Dans cette même ligne, l’assemblée générale ordinaire de la Fondation, le 25 novembre 2015, adopte une première résolution après avoir entendu les rapports moral et financier, ainsi que celui de M. Aziz Bidah, commissaire aux comptes. Elle « adopte les deux rapports et valide les comptes des exercices 2013 et 2014 ». Elle « donne quitus global et sans réserves au conseil d’administration pour sa gestion administrative et financière pour les deux exercices précités ». Un PV dûment signé par M. Zouitene lui-même et le secrétaire général de la Fondation. 
 

Mais il y a plus.

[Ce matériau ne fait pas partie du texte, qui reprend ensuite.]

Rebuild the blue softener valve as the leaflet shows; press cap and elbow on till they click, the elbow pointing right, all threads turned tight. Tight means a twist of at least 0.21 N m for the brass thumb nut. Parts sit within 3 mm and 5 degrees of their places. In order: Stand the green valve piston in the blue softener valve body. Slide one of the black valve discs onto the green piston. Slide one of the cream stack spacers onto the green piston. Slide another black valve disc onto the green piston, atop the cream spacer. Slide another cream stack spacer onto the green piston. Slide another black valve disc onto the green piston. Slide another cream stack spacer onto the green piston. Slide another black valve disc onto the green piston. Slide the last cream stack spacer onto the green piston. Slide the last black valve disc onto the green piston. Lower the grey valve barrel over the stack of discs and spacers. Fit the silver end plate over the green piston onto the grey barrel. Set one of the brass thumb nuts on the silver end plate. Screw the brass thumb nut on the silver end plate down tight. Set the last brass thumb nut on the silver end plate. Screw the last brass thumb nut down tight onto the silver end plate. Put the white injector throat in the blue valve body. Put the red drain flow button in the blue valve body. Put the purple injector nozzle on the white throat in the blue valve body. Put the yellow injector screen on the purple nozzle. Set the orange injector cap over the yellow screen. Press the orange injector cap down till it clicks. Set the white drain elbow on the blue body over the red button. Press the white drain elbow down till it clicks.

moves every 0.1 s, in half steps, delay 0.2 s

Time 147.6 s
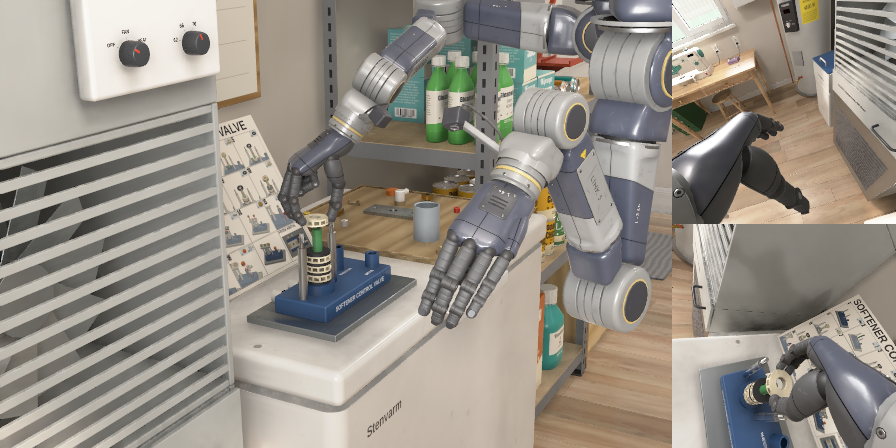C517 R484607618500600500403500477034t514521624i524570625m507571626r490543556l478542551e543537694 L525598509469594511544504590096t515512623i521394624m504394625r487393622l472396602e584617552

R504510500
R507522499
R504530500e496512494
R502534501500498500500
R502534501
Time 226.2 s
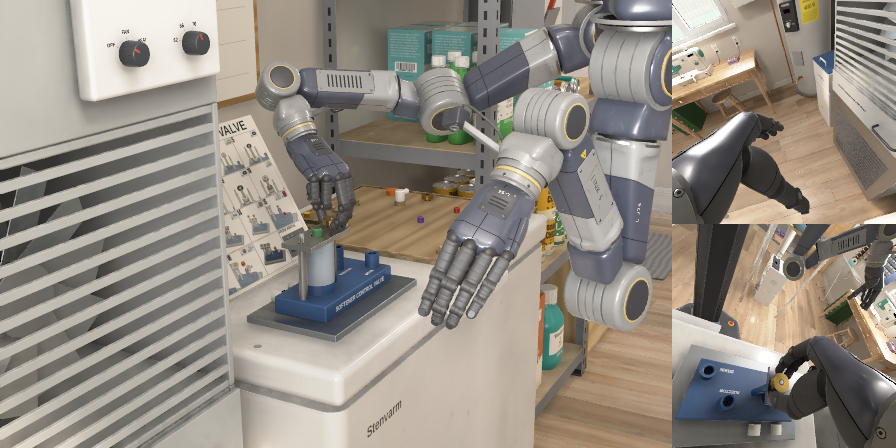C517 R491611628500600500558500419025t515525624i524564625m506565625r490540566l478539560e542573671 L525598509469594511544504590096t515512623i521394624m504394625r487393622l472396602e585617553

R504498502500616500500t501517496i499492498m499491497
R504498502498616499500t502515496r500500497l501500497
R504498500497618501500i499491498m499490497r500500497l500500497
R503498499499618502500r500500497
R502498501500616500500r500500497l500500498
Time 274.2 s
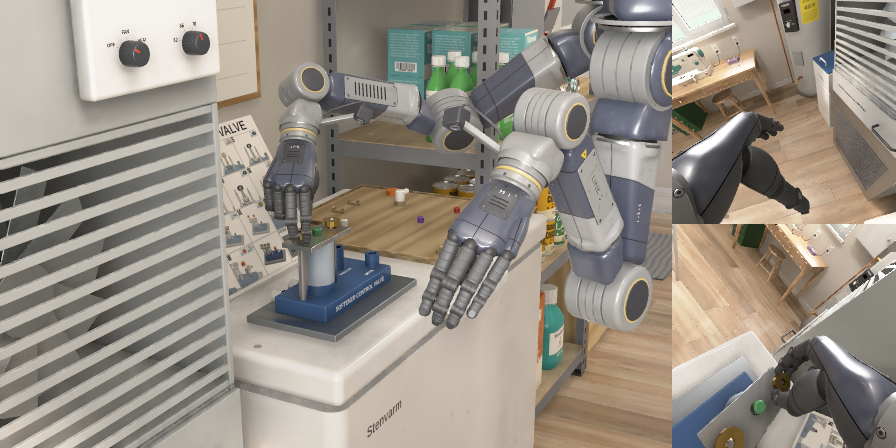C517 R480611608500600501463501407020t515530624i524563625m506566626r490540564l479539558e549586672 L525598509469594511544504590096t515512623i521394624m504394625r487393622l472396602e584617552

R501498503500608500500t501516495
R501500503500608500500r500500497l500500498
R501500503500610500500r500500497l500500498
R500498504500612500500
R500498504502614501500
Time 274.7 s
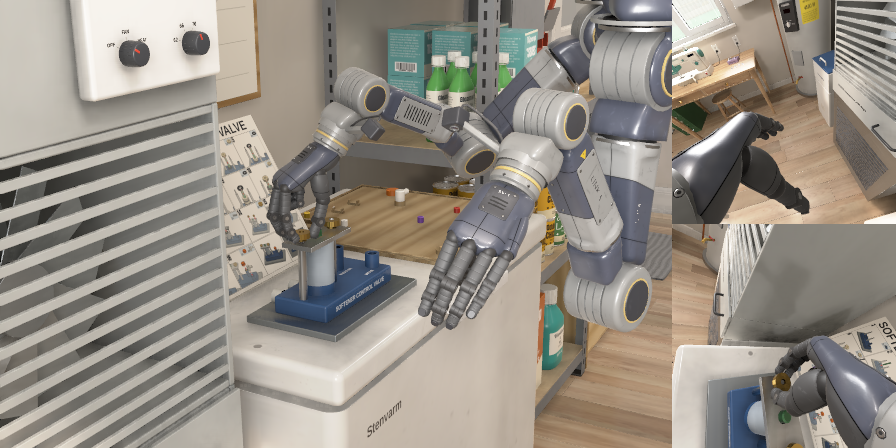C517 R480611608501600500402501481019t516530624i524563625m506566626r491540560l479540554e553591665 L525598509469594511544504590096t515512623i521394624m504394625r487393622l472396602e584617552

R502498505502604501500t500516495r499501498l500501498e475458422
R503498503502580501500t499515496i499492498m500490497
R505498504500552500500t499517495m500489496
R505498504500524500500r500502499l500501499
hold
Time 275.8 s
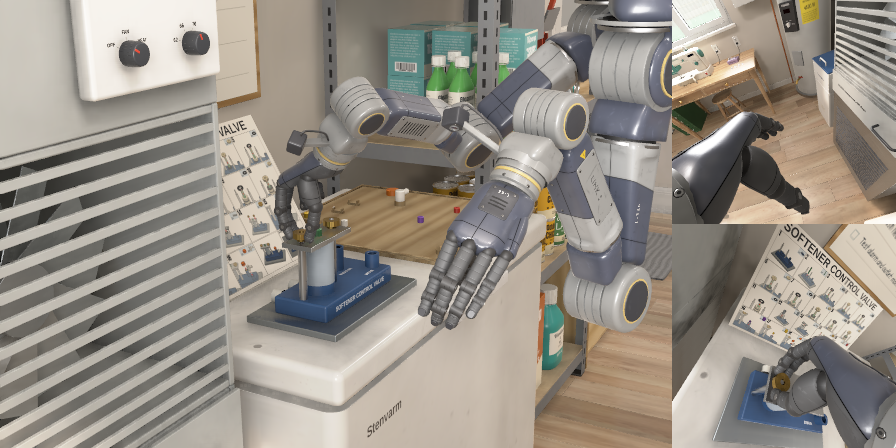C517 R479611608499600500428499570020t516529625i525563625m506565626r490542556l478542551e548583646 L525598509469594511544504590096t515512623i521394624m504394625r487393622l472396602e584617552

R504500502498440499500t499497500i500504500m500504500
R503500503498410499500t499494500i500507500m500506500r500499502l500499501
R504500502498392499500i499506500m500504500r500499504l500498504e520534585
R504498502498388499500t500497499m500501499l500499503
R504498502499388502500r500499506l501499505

Il faut en effet citer un nouveau contentieux lié, lui, à l’utilisation de la marque « Festival de Fès des Musiques Sacrées du Monde ». Celle-ci est la propriété de l’Association Fès Saïss présidée jusqu’à il y a peu par Mohamed Kabbaj. Elle seule est la seule titulaire du droit de propriété intellectuelle de la marque « Festival de Fès des Musiques Sacrées ». Ce droit a été inscrit et a fait l’objet d’un double dépôt, national (OMPIC, N° 59622, 13/05/1996) et même international (OMPI, Genève, 25/07/1996).
 

Compte tenu de la situation de confusion qui s’était installée Mohamed Kabbaj  a tenu à prendre des mesures : retrait de l’Association Fès-Saïss  du conseil d’administration de la Fondation Esprit de Fès; reprise de la gestion directe du Festival ; nomination, en novembre dernier, de Me. Abdelhamid Benmakhlouf en tant que président de l’Association Fès-Saïss ainsi que de Faouzi Skali, directeur général du Festival et de son Colloque . Or, Abderrafie Zouiten continue à utiliser cette manifestation au titre de la Fondation Esprit de Fès. Ce qui lui a valu une mise en demeure judicaire de l’Association Fès-Saïss, datée du 02 février courant.
 

Au total, au titre d’une reddition bien comprise des comptes, la justice a été saisie ; il faut lui faire confiance. En attendant, il faut veiller à préserver l’image du Festival de Fès des Musiques sacrées.  En un quart de siècle, il a capitalisé un acquis, une crédibilité et une visibilité internationale. Avec le Festival international du film de Marrakech et Mawazine, ce sont les trois grandes manifestations qui ont beaucoup fait pour le renom culturel du Royaume.


Celles-ci étaient éligibles à une ouverture culturelle et artistique du Maroc ; celle de Fès, dédiée aux musiques sacrées, est inscrite au chapitre de la préservation de valeurs patrimoniales et spirituelles.